Mr D’Aguilar, though, said the decline in stopover arrivals numbers - if not the per capita spending yields - was being more than offset by a buoyant cruise industry that has just added another Bahamian private island destination through the opening of Mediterranean Shipping Company’s (MSC) Ocean Cay project.

“Cruise arrivals for the month of October are up 11.4 percent,” he revealed, “primarily because of the massive increase in the amount of cruise passengers coming into Coco Cay. That’s proven to be incredibly successful. It’s up over 100 percent.

“This is while stopover visitors are down probably 10 percent in October because of Abaco and Grand Bahama. That has been countered by the increase in cruise arrivals. The number of air and sea arrivals coming to The Bahamas in October was up 6.5 percent; from 453,000 to 482,000.

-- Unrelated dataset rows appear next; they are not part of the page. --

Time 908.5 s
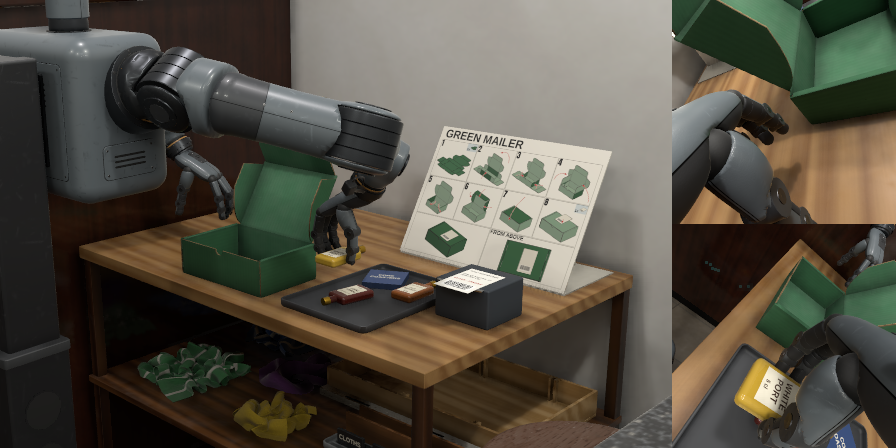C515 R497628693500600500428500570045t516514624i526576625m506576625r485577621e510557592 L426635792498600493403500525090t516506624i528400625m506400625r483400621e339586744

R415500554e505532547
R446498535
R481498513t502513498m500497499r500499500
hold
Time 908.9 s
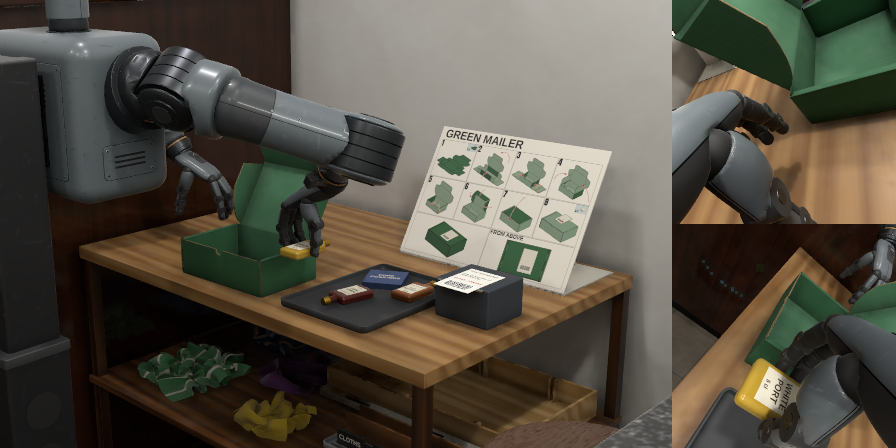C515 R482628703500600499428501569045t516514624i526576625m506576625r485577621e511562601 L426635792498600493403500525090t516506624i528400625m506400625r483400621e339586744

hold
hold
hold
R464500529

“Obviously one is worth a lot more than the other, but The Bahamas is still a very attractive destination. We expect that [cruise] to continue to grow very robustly because MSC’s Ocean Cay is just coming on stream.”

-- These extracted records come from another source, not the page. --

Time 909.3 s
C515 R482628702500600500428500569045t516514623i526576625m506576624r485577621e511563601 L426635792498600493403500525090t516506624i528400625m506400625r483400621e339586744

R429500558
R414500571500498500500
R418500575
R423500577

Mr D’Aguilar confirmed that the next phase of The Bahamas’ post-Dorian marketing efforts, branded Still Rockin, is due to launch in January “in most key markets”. And he added that the placement of Customs and Immigration officers at Florida Fixed Base Operators (FBOs), so that private pilots could be pre-cleared before coming to The Bahamas, should help diversify the tourism product.

“We consider the pre-clearance feature to be very innovative and will facilitate a greater diversity of access to a number of islands,” the minister told Tribune Business, explaining that it would eliminate the need for pilots to first visit a “port of entry” to be cleared before flying on to their intended destination.

“It greatly reduces the cost and time of going to a port of entry to clear, and then taking off again to your destination island,” Mr D’Aguilar explained. ‘“I think that makes The Bahamas that much more attractive, not only for foreign visitors but those seeking to assist the islands in need, and improves the ease of doing business in the country. It’s a feature we’re looking at.”

Comments

SP 4 years, 5 months ago

Blah, blah, blah, blah, blah. Mr. Dionisio D’Aguilar can stand around throwing numbers and stats around all he likes. It is all absolutely useless for the Bahamas cruise passengers to increase unless D’Aguilar also figures out how to get these "increased" cruise passengers off the ships and spending money in the local economy!

D’Aguilar and the ministry of tourism need to stop blowing hot air at us and find ways of encouraging cruise passengers to get off the ships.